For being from above and from heaven, and God by nature and Emmanuel, and having received our likeness, and become a second Adam, how shall He not richly make them partakers of His Own Life, who desire to partake of the intimate union effected with Him by faith? For by the mystic blessing we have become embodied into Him, for we have been made partakers of Him by the Spirit.

(Cyril of Alexander, quoted by Herbert Edward Ryle, The Cambridge Bible for Schools and Colleges)

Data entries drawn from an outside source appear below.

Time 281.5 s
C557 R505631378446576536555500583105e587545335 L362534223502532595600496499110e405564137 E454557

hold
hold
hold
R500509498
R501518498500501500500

Although Jesus was the eternal, only begotten Son of God, He became Human for us, so that He might take on our death and give us eternal life. He made Himself “a man of suffering and acquainted with infirmity” (Isaiah 53:3) so that He might impart His life to us. Through Jesus’ suffering we are made branches of the Vine (John 15:5), partakers of the divine nature (2 Peter 1:4); by His resurrection, we are assured of our own. “We were and are bound up in Him and in what became of Him. We were implicated in what happened to Jesus, so much so that our identity, our existence, our past, present, our relationship with God and with one another and with creation were all fundamentally ordered in this one man.” (C. Baxter Kruger, Jesus and the Undoing of Adam)

This past year has been difficult for so many. But we know that enthroned at God’s right hand is the One who with nail-spiked hands will wipe away every tear.

WORSHIP

Think back over the past 24 hours and note when you experienced a “high” and a “low”. Share with God how the humanity of Jesus might speak to you in what you experienced.

“God is not a grasping, self-centered being. He is most truly known through the One whose equality with God found expression in his pouring himself out in sacrificial love by taking the lowest place, the role of a slave, and whose love for his human creatures found consummate expression in his death on the cross.”